Rhiannon Sorrell is a writer, librarian, and scholar whose work to perpetuate and share Navajo language, culture, and collections has been supported with grants from the National Endowment for the Humanities and the Andrew W. Mellon Fellowship for Diversity, Inclusion, and Cultural Heritage. This interview makes reference to the time we shared in the University of Rhode Island’s graduate school programs, where I first met Rhiannon and learned about her passion for making knowledge accessible to all and helping to strengthen her Navajo – and all Indigenous – communities. Getting to know Rhiannon and her philosophy on scholarship and its connection to community has changed the way I think about my relationship to my work. I wanted to spend this time speaking with her to celebrate her work and share her vision more widely with others.


Rachel May (RM): Can you talk a little bit about your goals as a scholar, academic, and resident of the Navajo Nation?

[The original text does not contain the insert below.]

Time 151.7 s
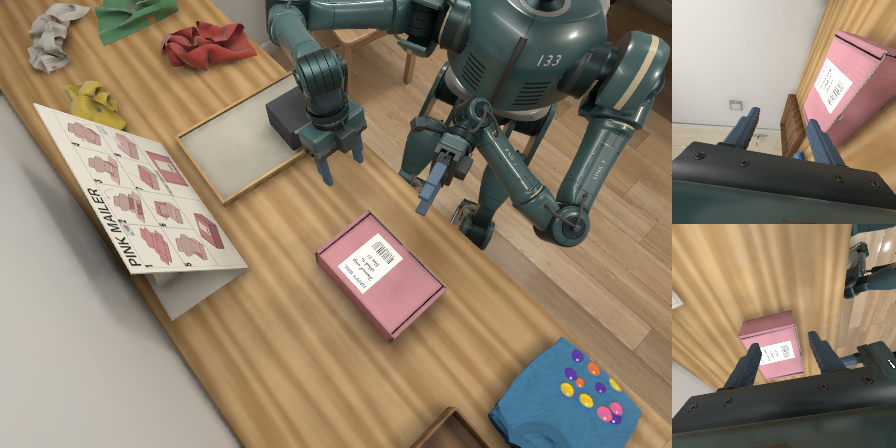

How do you see all of these parts of yourself coming together? What was it like to return to the Navajo Nation after completing your MA/MLIS in Rhode Island?

Rhiannon Sorrell (RS): First and foremost, when you come back to the Navajo Nation, you have to embed yourself back into the community. A lot of people who come back have a hard time reestablishing that connection to the community, so they don’t tend to stay very long. You have a responsibility when you come back, to your community.

It’s also more than just your academic bubble. Here, everything goes back to the good of the whole. And that is the hardest thing, to start, because you have to be uncomfortable, to be able to take teasing and scolding and being lectured from a lot of the elders and a lot of the people who simply know more. And, you have to know and learn who everybody is.

When I first came back, there was this expectation that I would just be here for a little bit and then leave. I had the benefit of having a connection through my maternal grandfather, who was from the area I now work in, so through him, I know who all my relatives are. As soon as I was able to articulate that – not just being able to say my clans, but being able to go generations back – people know this is where my family is from, where we come through, where we herded sheep and planted our fields, and I can make all of those connections through not just our kinship system but also through land ties. This is where my mom’s ancestors have been, and my dad’s. Those connections come first and foremost.

Academics are very important, too. You have to challenge yourself all the time and ask yourself, this may be right for me academically, but how is this also going to help the community, my family? It’s definitely a balancing act, and it feels like you have to put in the extra work, not only to keep a certain academic standard, but also to maintain that connection with the community.

RM: Can you think of something you’ve done recently that was more community focused that you might have done differently if you were somewhere else?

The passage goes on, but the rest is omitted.